L’apertura, il 4 ottobre, è nel nome di Paolo Poli: Sempre fiori mai un fioraio e l’omaggio di Pino Strabioli alla
leggerezza profonda, all’irriverente ironia e alla smisurata cultura di un
genio; dal 7 al 10 Volare, tributo a
Modugno del poliedrico Gennaro Cannavacciuolo che riapproda a Firenze al grido
di «vaccinatevi e teatratevi» rivolto agli spettatori più pigri; dal 15 al 17
ottobre Paolo Graziosi torna nel teatro che lo ha visto protagonista di tanti spettacoli
con Primo amore di Samuel Beckett e
il recital Fa male il teatro – ma non le
seppie coi piselli, un percorso da Cechov a Campanile (15-17 ottobre). La
malattia dell’amore e l’impossibile immunità dalle sofferenze del cuore è il
tema di Promenade de Santé di Nicolas
Bedos, dal 18 al 21 ottobre, in scena Filippo Timi e Lucia Mascino, regia di
Giuseppe Piccioni; dal 5 all’8 Spiro Scimone e Francesco Sframeli (che
debuttarono nel 1994 all’ex Teatro del Cocomero nel 1994 con il memorabile Nunzio)
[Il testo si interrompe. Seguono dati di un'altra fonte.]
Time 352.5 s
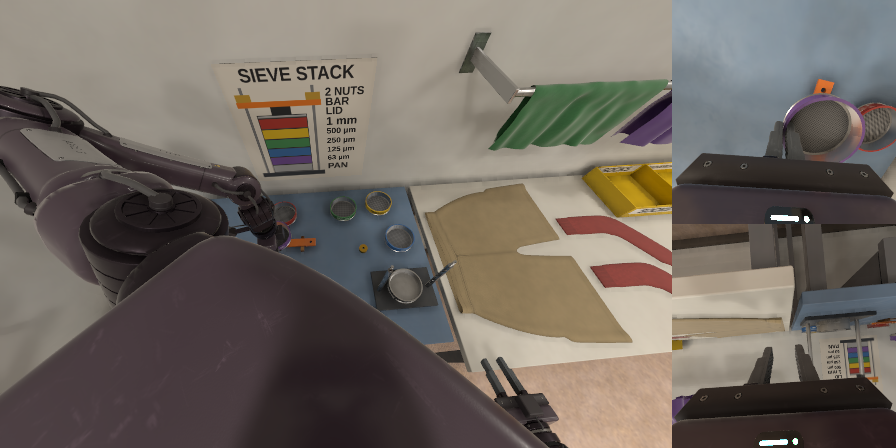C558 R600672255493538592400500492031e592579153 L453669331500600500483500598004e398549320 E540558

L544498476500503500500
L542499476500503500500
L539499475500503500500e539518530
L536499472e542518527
sono autori, registi e interpreti di Amore,
indagine teatrale sulle relazioni sentimentali tra verità quotidiane e dialoghi
surreali. Dal 12 al 16 novembre la prima nazionale di Morirò in piedi dal libro-intervista di Riccardo Nencini, ritratto
intimo oltre le ideologie degli ultimi giorni di vita di Oriana Fallaci, la
regia è di Roberto Petrocchi, in scena Giulia Weber e Fulvio Cauteruccio. Dal
18 al 20 novembre La lettera di e con
Paolo Nani che, come Queneau in Esercizi
di stile, racconta la stessa storia in 15 modi diversi. Ettore Bassi è il
mitico professor Keating nell’Attimo
Fuggente di Tom Schulman dal 25 al 28 novembre, regia di Marco Iacomelli;
dal 2 al 5 dicembre l’attesissimo “ritorno a casa” di Carlo Cecchi con un
dittico dedicato a Eduardo: Dolore sotto
chiave e Sik Sik l’artefice magico,
riflessione sul teatro come metafora della vita. Due gli spettacoli che vedono
Giancarlo Cauteruccio (regista e interprete) di nuovo su un palcoscenico fiorentino
dopo il polemico addio alla città adottiva che lo ha visto nascere e crescere
come artista: L’ultimo nastro di Krapp
di Beckett (2-5 dicembre) e il suo testo Fame,
mi fa fame (10-12 dicembre). Chiusura con Il diavolo e il presepe di e con Sergio Basile, regia di Andrea di
Bari (17-19 dicembre) ovvero la festa delle feste raccontata da un diavolo.